Alle drei Parteien stehen Sanktionen gegen Russland kritisch gegenüber und
fordern die Ukraine zu Friedensverhandlungen, wohl unter russischem Diktat,
auf. Tatsächlich war das Verhältnis zu Russland der größte Streitpunkt der
bisherigen EU-Rechtsblöcke. Die EKR-Fraktion, der zuletzt etwa die
italienischen Fratelli unter Giorgia Meloni und die polnische PiS
angehörten, gilt als russlandkritisch.

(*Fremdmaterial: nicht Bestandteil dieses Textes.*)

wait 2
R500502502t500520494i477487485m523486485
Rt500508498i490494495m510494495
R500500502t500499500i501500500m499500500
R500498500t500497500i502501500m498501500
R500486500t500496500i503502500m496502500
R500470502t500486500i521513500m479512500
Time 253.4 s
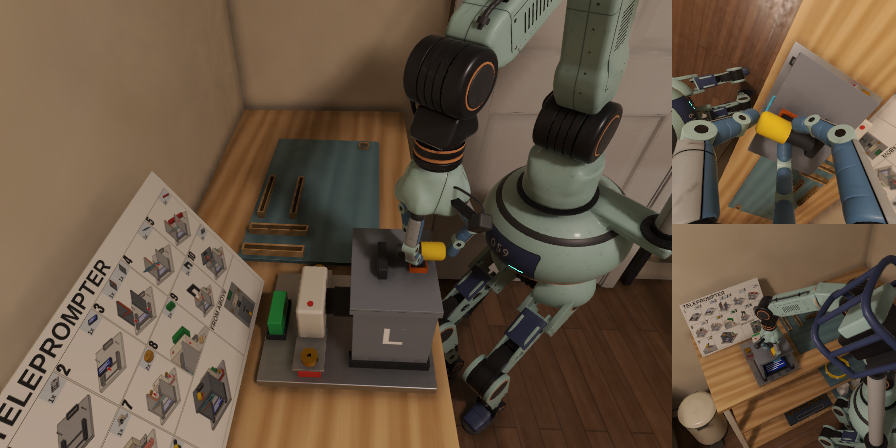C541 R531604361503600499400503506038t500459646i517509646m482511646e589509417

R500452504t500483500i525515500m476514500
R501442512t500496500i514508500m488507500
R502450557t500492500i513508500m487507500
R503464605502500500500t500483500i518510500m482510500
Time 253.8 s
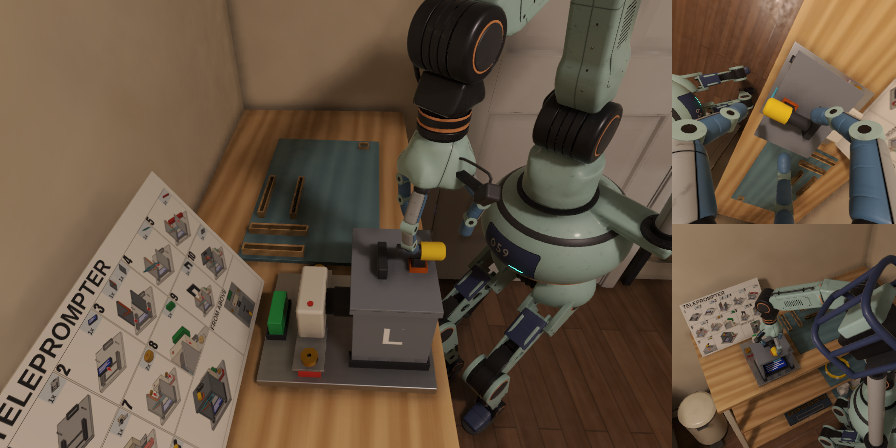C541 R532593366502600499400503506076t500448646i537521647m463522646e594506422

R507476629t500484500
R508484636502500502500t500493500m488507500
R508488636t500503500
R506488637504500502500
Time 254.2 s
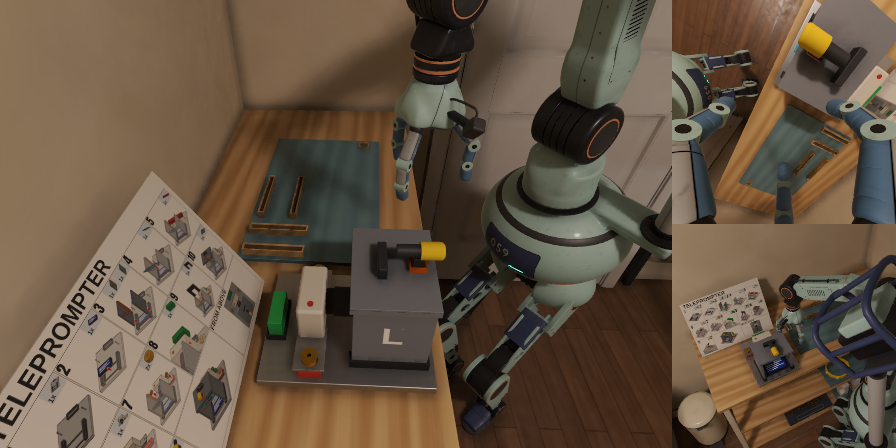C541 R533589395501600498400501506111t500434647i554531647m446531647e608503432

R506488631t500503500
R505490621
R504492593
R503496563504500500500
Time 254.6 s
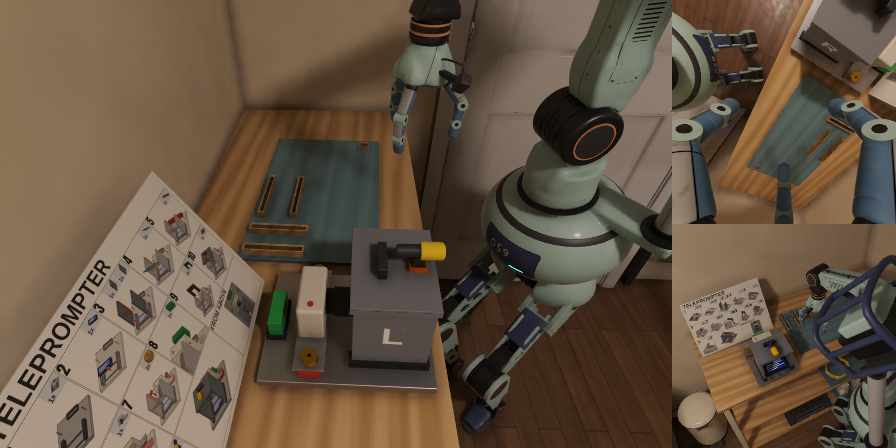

Die ID-Fraktion hingegen, zu der das
Rassemblement National (RN) aus Frankreich, die rechtspopulistische FPÖ und
[2][die jüngst ausgeschlossene AfD] zählten, als überwiegend
Moskau-freundlich.
Paul Schmidt, Generalsekretär der österreichischen Gesellschaft für
Europapolitik, rechnet damit, dass sich auch die AfD der neuen Fraktion
anschließen wird. „Sie ist derzeit fraktionslos und sucht nach
Verbündeten“, so der Experte. In einer ersten Reaktion am Sonntag zeigte
sich ein Sprecher der AfD-Vorsitzenden Alice Weidel denn gesprächsbereit
mit den „Patrioten für Europa“.
Für Marine Le Pens Rassemblement National dürfte das neue Bündnis hingegen
zu extrem sein, sagt Schmidt: „Le Pen muss sich als moderat präsentieren,
um die kommenden Wahlen zu gewinnen. Beim Thema Remigration etwa kann sie
wohl nicht mitgehen.“
## „Akt der Verzweiflung“
Unterschiede gibt es bei der Bewertung der neuen Allianz. Schmidt sieht
eine weitere „Fragmentierung“ der Rechtsparteien. Wojciech Przybylski vom
polnischen Politik-Thinktank Visegrad Insight attestiert hingegen einen
reinen PR-Stunt. Ihm zufolge werde die neue Allianz voraussichtlich nur
wenig Gewicht haben und als „Habsburger-Klub“ ein eher regionales Phänomen
bleiben. „Ihr Ziel ist es, die europäische Gesetzgebung zu unterminieren.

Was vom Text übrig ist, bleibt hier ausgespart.